T) O sócio gerente da ré e irmão da primeira autora, G, intitula-se nos cartões da mesma com "Director Clínico" do consultório;
U) O Dr. D foi um médico distinto e afamado e um republicano convicto que durante anos residiu em S. João de Loure e exerceu clínica no prédio onde hoje funcionam as sociedades autora e ré;
V) Tal prédio entesta com um largo, no qual no dia 5 de Outubro de cada ano, o dito Dr. D organizava e pagava uma festa popular, comemorativa da implantação da república, a que sempre acorria imensa gente, por essas festividades se terem tornado conhecidas e tradicionais;
X) Por essa razão, as autoridades com competência para tanto resolveram chamar a esse largo o "Largo ...", em "homenagem ao Dr. D" como expressamente consta da placa toponímica nele colocada;
Y) O Dr. D depois de alguns meses de doença, faleceu em 30.05.69.

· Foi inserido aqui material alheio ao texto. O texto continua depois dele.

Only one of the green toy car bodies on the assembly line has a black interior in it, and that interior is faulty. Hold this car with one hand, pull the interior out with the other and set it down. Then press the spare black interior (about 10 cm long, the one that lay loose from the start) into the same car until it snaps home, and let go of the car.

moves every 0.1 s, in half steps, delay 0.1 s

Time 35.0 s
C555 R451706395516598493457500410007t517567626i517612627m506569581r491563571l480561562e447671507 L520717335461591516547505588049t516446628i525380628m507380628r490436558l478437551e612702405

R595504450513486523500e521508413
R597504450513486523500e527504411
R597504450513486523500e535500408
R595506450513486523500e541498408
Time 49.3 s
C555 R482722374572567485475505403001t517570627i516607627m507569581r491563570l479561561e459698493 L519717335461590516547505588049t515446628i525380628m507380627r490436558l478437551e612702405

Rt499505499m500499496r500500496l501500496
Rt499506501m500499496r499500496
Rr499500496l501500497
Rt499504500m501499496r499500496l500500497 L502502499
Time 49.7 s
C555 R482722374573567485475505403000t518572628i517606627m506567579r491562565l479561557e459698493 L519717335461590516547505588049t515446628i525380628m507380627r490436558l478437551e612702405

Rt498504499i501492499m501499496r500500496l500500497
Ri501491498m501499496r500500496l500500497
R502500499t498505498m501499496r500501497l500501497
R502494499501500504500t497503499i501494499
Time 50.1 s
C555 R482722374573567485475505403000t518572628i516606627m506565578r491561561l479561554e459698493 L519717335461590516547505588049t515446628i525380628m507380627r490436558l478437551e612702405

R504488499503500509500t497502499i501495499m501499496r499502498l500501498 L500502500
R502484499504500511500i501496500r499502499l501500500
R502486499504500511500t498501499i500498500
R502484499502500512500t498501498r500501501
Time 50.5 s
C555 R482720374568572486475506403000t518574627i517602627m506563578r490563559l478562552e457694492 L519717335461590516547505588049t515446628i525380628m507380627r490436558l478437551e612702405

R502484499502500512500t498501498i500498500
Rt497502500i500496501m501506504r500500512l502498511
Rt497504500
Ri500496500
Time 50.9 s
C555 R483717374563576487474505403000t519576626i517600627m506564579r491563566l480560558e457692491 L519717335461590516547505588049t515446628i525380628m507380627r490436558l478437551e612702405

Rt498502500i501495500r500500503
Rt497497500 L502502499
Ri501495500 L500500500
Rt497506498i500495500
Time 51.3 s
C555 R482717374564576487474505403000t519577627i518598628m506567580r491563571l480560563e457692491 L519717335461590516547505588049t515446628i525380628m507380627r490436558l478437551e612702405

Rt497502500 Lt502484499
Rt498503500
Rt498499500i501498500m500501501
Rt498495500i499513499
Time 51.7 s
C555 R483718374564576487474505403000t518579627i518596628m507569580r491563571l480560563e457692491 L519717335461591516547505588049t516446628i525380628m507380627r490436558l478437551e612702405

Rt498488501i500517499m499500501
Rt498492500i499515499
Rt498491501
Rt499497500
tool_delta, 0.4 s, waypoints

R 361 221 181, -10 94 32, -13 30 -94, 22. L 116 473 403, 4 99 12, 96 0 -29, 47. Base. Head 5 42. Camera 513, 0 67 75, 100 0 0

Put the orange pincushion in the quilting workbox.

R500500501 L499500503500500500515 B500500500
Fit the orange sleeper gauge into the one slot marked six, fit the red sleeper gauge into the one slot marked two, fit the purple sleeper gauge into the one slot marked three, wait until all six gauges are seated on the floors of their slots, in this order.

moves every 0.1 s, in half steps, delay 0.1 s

Z) O largo referido em V) e X) também é conhecido por "Largo da ...", "Largo da ..." ou "Largo da ...";
A.1) As duas clínicas - A. e R. - resultaram da divisão da antiga clínica que a A. A e seus irmãos herdaram indivisa de seu pai;
A.2) Após a morte do pai, e até 1978, ali exerceu clínica apenas o Dr. G, e, desde 1978 e até 1990, com o seu irmão, Dr. I, ocorrendo então a separação, formando este último, com a 1ª A., a "B";
A.3.) Continuando as duas clínicas a funcionar no mesmo estabelecimento ou local;
A.4) Desde a morte de seu pai, todos os irmãos que exerciam na clínica sempre usaram de facto o nome "Dr. D", nomeadamente nos cartões de visita da clínica e no receituário;
A.5.) Como meio de continuar a atrair clientela;
A.6.) Mesmo depois de a antiga clínica se ter cindido nas duas actuais clínicas A. e R.;
A.7.) Sendo todos os filhos do Dr. D que nelas exercem conhecidos como "Drs. D";
A.8.) A Autora, A é popularmente conhecida como "Dr.ª D";
A.9.) "Dr. D" tornou-se um nome com o qual o público identifica os médicos em causa e as próprias clínicas onde exercem;
A.10.) Quando faleceu o Dr. D deixou viúva e dez filhos, oito ainda a seu cargo e estudantes (nestes se incluindo a primeira requerente e o outro sócio da sociedade requerida), dentre eles, seis ainda menores, um ausente no estrangeiro e outro já casado, pai de um filho e com vida autónoma, o Dr. G;
A.11.) Da herança fazia parte um conjunto de casas de habitação, onde residia, dependências e casa destinada a clínica, onde era exercida tal actividade que englobava a sua actividade médico, com equipamento hospitalar, havendo ainda uma única dívida;
A.12.) Foi exclusivamente o Dr. G quem exerceu medicina entre 1969 e 1978, no prédio onde o falecido exercia tal actividade e explorava uma clínica, tendo entre 1978 e 1990, ali trabalhado, em conjunto os Drs. G e I, mas pagando uma determinada quantia mensal previamente acordada que revertia a favor dos outros comproprietários, tendo, a 1ª Autora, finalizado a sua formatura em 17.09.90;
A.13.) Nessa altura, pretendeu a Autora, Dr.ª A, integrar a sociedade irregular dos irmãos, e que o Dr. G recusou;
A.14.) Foi então, e perante aquela recusa, que os, na altura comproprietários do dito prédio (Drs. G, I e A, na proporção de 5/10 para o primeiro, 4/10 para o segundo e 1/10 para a terceira), resolveram dividir particularmente o espaço físico do imóvel a que se aludiu;
A.15.) As sociedade R. e A resultaram da separação referida e todo o circunstancialismo mencionado acima;
A.16) A Autora, Drª A, levou a Portugal Telecom a transferir para o nome da sociedade A., o número desse telefone que correspondia e figurava nas listas com o nome da clínica "Dr. D", nome registado pela sociedade R.;
A.17) Durante um certo período, e até data não apurada, a Autora, A impôs aos funcionários da sociedade A. o uso de uma placa com a indicação de "E", prática que todavia fez igualmente cessar;
A.18) A Autora e a sociedade A., continuaram a utilizar durante um certo período, e até data não apurada, a designação "E" também nos seus impressos, anúncios e contactos telefónicos.

IV
Direito aplicável
1. As extensas conclusões da recorrente dificultam a elaboração de um exercício de síntese que traduza o essencial do objecto da revista.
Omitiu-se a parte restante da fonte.